#!/usr/bin/env python
# coding: utf-8

# # Scaling data with `scikit-learn`
# 
# Many machine learning techniques require standardized data. In this notebook, we discuss typical standardization schemes offered by `scikit-learn`'s `preprocessing` module: <http://scikit-learn.org/stable/modules/preprocessing.html>

# In[1]:


import io
import pandas
from sklearn.preprocessing import StandardScaler, MinMaxScaler, MaxAbsScaler


# Let us assume we have the following data read using `pandas.read_csv` function:

# In[2]:


file_content = io.StringIO("""age;weight;height
23;70;180
22;65;160
31;80;190
26;80;175
22;65;170
""")

df = pandas.read_csv(file_content, sep=";")
print(df)


# All three variables have rather different means and variance, which can be problematic for some machine learning tools:

# In[3]:


print("Means")
print(df.mean(axis=0))
print("\nStandard deviations")
print(df.std(axis=0))


# In this case, `scikit-learn` offers scaler object that rescale data on a per-variable basis. In this tutorial, we will present the following scalers:
# * [`StandardScaler`](http://scikit-learn.org/stable/modules/generated/sklearn.preprocessing.StandardScaler.html#sklearn.preprocessing.StandardScaler) rescales the data to have zero mean and unit variance (take a look at the doc if you want to do either unit variance normalization only or zero mean normalization only);
# * [`MinMaxScaler`](http://scikit-learn.org/stable/modules/generated/sklearn.preprocessing.MinMaxScaler.html#sklearn.preprocessing.MinMaxScaler) rescales the data to lie in the [0,1] interval (take a look at the doc if you want to change the interval boundaries);
# * [`MaxAbsScaler`](http://scikit-learn.org/stable/modules/generated/sklearn.preprocessing.MaxAbsScaler.html#sklearn.preprocessing.MaxAbsScaler) rescales the data so that it lies in the [-1,1] interval.

# In[4]:


scaler = StandardScaler()
scaler.fit(df)
df_scaled = scaler.transform(df)

print("Scaled data")
print(df_scaled)
print("\nMeans")
print(df_scaled.mean(axis=0))
print("\nStandard deviations")
print(df_scaled.std(axis=0))


# You can notice that `pandas` dataframes are turned into `numpy` arrays after scaling (`scikit-learn` works with `numpy` arrays).
# 
# Once the scaler has been fitted to the data, the `transform` methods turns unscaled data to its scaled equivalent, while `inverse_transform` transforms scaled data back to its unscaled representation:

# In[5]:


print(scaler.inverse_transform(df_scaled))

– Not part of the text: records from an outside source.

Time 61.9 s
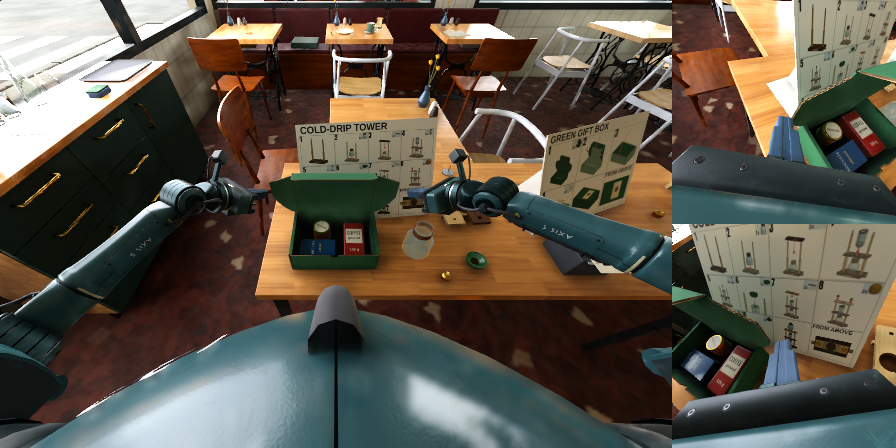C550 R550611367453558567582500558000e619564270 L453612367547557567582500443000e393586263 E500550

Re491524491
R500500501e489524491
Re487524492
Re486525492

# Other scalers can be used in a similar manner:

# In[6]:


scaler = MinMaxScaler()
scaler.fit(df)
df_scaled = scaler.transform(df)

print("Scaled data")
print(df_scaled)
print("\nMinimum values")
print(df_scaled.min(axis=0))
print("\nMaximum values")
print(df_scaled.max(axis=0))
print("\nInverse transforms")
print(scaler.inverse_transform(df_scaled))


# In[7]:


scaler = MaxAbsScaler()
scaler.fit(df)
df_scaled = scaler.transform(df)

print("Scaled data")
print(df_scaled)
print("\nMinimum values")
print(df_scaled.min(axis=0))
print("\nMaximum values")
print(df_scaled.max(axis=0))
print("\nInverse transforms")
print(scaler.inverse_transform(df_scaled))